Python Forum

Full Version: Homework question
You're currently viewing a stripped down version of our content. View the full version with proper formatting.
So I have this assignment for a coursera course I am taking. Here is the assignment:

Write a program that prompts for a file name, then opens that file and reads through the file, looking for lines of the form:
X-DSPAM-Confidence: 0.8475
Count these lines and extract the floating point values from each of the lines and compute the average of those values and produce an output as shown below. Do not use the sum() function or a variable named sum in your solution.
You can download the sample data at http://www.py4e.com/code3/mbox-short.txt when you are testing below enter mbox-short.txt as the file name.

And here is what I have written for my code:

fname = input("Enter file name: ")
fh = open(fname).read()
count=0
total=0
for line in fh:
    if not line.startswith("X-DSPAM-Confidence:") : continue
    count=count+1
    pos=line.find(":")
    number= line[pos+1:]
    total=total+float(number)
avg = total/count    
print("Average spam confidence: ",avg)
However, when I try to test the code, it says that I cannot divide by zero, which I suppose means there is a problem with my count and total for the average. Can anyone see if they can spot where I've gone wrong? Thanks in advance.
Perhaps use open(fname) instead of open(fname).read()
I guess it did not find the string or fh is empty.
Instead of summing the total confidence and counting the amount, you can append to a list or use a generator.
The list knows it's own size. So if you have the list, you have all information you need. The values and the size.
If the list is empty, then don't do the calculation. This safes you against dividing by 0.

import statistics
import io

# just to get the data online
import requests


def get_confidence_avg(fd):
    """
    fd should be a file-like object in text mode
    or an iterable with str (lines) as elements 
    """
    for line in fd:
        if line.startswith('X-DSPAM-Confidence:'):
            yield float(line.split(':')[1])

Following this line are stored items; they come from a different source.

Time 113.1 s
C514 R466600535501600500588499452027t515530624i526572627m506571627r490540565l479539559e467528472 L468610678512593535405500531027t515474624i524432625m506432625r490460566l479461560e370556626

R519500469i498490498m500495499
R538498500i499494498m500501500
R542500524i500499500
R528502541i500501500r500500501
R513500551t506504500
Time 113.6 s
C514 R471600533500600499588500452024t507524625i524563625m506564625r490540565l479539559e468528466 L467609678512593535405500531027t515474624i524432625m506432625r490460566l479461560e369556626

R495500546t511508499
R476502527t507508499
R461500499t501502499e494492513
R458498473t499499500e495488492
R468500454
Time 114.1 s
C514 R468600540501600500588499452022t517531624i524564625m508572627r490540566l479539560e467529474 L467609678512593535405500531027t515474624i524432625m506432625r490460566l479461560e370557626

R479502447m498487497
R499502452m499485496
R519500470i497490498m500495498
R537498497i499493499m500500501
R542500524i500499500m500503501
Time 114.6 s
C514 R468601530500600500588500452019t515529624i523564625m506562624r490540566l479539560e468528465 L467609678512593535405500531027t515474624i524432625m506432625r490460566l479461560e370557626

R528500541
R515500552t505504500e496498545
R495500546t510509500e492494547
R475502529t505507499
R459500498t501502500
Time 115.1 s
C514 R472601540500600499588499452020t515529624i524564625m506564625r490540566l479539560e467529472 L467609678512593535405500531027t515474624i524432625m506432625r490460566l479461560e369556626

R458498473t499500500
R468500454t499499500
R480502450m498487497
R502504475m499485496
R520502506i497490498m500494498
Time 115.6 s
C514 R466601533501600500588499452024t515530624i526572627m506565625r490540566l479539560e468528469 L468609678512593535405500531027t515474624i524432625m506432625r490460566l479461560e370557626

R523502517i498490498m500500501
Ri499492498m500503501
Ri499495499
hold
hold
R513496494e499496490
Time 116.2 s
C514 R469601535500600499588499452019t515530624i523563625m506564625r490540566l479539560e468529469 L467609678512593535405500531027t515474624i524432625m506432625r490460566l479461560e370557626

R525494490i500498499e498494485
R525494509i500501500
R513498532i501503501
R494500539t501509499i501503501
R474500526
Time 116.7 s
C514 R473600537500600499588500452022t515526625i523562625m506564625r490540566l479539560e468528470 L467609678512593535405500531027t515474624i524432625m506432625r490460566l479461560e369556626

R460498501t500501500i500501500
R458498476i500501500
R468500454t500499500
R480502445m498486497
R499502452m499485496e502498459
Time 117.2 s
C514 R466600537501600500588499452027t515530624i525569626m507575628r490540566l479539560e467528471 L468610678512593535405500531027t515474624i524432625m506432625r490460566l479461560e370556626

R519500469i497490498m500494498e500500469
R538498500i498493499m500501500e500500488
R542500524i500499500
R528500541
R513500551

mail_fd = io.StringIO(requests.get('https://www.py4e.com/code3/mbox-short.txt').text)
# mail_fd is now a file like object and holds the data from the example
# you can use
# with open(somefile) as fd:
#     confidences = list(get_confidence_avg(fd))

confidences = list(get_confidence_avg(mail_fd)) # populating the list with confidence

if confidences:
    mean = statistics.mean(confidences)
    median = statistics.median(confidences)
    # or calculating the mean manually
    mean_manual = sum(confidences) / len(confidences)
    print('Mean / Mean manual / Median')
    print(mean, mean_manual, median)
else:
    print('Did not found any match. No information about confidence.')
PS: Normally open().read() should work and the fd should be garbage collected afterwards. To be explicit is better. Just use a context-manager or use the modern pathlib. The Path object has the methods read_text and read_bytes. Both methods are using a context manager under the hood.
(Apr-09-2019, 01:10 PM)Gribouillis Wrote: [ -> ]Perhaps use open(fname) instead of open(fname).read()


This solved the problem. Thanks so much!
Think about this special case. What happens, if 'X-DSPAM-Confidence:' is not in the mail.
By the way, I have not realized it, that you're iterating over a string.

Iterating on an open file obejct => lines
Iterating on a str object => single chars